Добавить в цитаты Настройки чтения

Страница 11 из 22



– Говорил! Ради истины говорил! Московский царевич – подметный. Подметный Алексей! Подметный!

– Еще ему! – Морозов тронул Шаховского за колено. – Вот ведь сами просят!

Опять вой, паленое мясо. И стук головы о каменный пол. Утащили мурзу в подвал, чтоб отлежался.

– Ну а ты что говорила? – повернулся Морозов к бабе, вцепившейся от ужаса в лавку ногами-руками, пустившей лужу под себя.

– Батюшка, только не жги! За другими повторяла! Слово в слово – за другими.

– Что же ты говорила?

– А говорила: «Глупые-де мужики, которые быков припущают к коровам от молоду, и коровы-де рожают быков. А как бы припущали-де на исходе, ино рожали все телицы. Государь царь Михаил женился на исходе, и государыня царица рожала ему царевны, а как бы государь царь женился-де об молоду, и государыня бы царица-де рожала всё царевичи. Царь Михаил хотел постричь царицу Евдокию Лукьяновну в черницы. Тут она велела подложить себе в постелю мальчика. И царевич Алексей подметный, стало быть».

– Плети ей были, – сказал палач, – двенадцать плетей.

– Для вразумления еще двенадцать.

Опоясывающий удар кнута сорвал бабу с лавки на пол. Палач бил, словно хотел рассечь тело пополам.

– Потише! – поморщился Морозов.

Бабу утащили очухиваться.

Пот заливал белое лицо князя Шаховского. С висков текло по бритым щекам, из глазниц бежали ручейки на усы, с усов по шее, капало с кончика носа, даже с мочек ушей капало.

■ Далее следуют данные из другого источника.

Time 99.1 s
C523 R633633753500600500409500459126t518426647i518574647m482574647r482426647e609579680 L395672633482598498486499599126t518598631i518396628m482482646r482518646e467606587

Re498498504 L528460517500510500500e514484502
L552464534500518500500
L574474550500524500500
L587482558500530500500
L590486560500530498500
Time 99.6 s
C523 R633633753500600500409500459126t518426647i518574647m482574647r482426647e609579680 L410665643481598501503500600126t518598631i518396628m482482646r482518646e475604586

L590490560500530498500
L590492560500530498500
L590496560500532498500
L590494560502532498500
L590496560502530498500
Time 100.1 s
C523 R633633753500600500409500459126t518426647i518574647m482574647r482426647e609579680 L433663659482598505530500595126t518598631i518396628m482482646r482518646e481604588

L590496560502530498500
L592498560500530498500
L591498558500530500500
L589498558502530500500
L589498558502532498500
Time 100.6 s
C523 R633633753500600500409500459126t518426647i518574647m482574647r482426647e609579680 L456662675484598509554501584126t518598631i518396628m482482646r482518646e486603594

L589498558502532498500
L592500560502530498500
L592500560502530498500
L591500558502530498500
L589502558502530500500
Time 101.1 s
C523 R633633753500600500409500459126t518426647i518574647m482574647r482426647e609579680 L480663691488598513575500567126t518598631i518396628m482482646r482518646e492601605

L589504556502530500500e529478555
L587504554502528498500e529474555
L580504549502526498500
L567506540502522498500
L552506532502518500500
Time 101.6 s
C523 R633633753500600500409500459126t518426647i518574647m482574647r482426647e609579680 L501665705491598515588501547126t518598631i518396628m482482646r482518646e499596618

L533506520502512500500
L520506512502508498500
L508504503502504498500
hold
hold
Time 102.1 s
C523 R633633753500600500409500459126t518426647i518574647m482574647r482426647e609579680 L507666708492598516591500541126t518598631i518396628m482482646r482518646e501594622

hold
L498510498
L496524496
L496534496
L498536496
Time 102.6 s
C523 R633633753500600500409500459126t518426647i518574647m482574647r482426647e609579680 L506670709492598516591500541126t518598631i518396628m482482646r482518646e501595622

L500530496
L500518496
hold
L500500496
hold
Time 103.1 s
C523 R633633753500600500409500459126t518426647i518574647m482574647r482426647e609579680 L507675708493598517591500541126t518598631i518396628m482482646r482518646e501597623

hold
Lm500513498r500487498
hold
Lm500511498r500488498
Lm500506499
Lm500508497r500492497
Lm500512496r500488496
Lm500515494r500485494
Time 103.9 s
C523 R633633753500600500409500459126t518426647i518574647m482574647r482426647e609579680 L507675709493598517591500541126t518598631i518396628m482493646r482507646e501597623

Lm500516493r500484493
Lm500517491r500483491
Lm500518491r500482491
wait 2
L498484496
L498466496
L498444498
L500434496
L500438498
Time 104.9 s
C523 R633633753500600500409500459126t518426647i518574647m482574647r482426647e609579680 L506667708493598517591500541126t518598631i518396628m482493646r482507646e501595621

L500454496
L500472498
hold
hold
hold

– Не приведи господи! – почти прошептал Морозов. – Ведь как бьют! Боже ты мой, как бьют! И не скажешь палачу: умерь ярость. Палач государеву службу служит.

Шаховской закрыл глаза.

– Борис Иванович, ты не гляди, что от страха я мокрый весь. Самому гадко. Как мышь мокрый. Только ведь, Борис Иванович, я князь. Я княжеского звания на пытке не уроню!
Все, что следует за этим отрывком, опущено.